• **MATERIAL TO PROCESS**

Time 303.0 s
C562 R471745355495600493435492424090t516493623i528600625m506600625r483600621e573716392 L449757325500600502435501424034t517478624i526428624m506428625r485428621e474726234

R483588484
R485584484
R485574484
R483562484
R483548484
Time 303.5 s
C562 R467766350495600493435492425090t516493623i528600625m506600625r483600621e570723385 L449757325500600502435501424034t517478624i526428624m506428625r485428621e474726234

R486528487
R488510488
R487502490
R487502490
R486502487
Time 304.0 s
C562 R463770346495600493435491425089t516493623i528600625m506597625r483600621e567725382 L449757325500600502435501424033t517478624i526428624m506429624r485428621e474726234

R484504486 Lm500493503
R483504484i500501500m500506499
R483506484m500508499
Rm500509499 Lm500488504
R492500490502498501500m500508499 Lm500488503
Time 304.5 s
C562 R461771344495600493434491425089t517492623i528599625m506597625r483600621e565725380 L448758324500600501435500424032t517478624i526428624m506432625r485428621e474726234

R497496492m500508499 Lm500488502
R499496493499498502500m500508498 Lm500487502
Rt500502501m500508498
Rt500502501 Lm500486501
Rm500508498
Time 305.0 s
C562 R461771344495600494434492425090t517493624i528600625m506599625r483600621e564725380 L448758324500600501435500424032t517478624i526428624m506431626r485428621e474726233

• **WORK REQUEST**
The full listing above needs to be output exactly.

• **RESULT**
Time 303.0 s
C562 R471745355495600493435492424090t516493623i528600625m506600625r483600621e573716392 L449757325500600502435501424034t517478624i526428624m506428625r485428621e474726234

R483588484
R485584484
R485574484
R483562484
R483548484
Time 303.5 s
C562 R467766350495600493435492425090t516493623i528600625m506600625r483600621e570723385 L449757325500600502435501424034t517478624i526428624m506428625r485428621e474726234

R486528487
R488510488
R487502490
R487502490
R486502487
Time 304.0 s
C562 R463770346495600493435491425089t516493623i528600625m506597625r483600621e567725382 L449757325500600502435501424033t517478624i526428624m506429624r485428621e474726234

R484504486 Lm500493503
R483504484i500501500m500506499
R483506484m500508499
Rm500509499 Lm500488504
R492500490502498501500m500508499 Lm500488503
Time 304.5 s
C562 R461771344495600493434491425089t517492623i528599625m506597625r483600621e565725380 L448758324500600501435500424032t517478624i526428624m506432625r485428621e474726234

R497496492m500508499 Lm500488502
R499496493499498502500m500508498 Lm500487502
Rt500502501m500508498
Rt500502501 Lm500486501
Rm500508498
Time 305.0 s
C562 R461771344495600494434492425090t517493624i528600625m506599625r483600621e564725380 L448758324500600501435500424032t517478624i526428624m506431626r485428621e474726233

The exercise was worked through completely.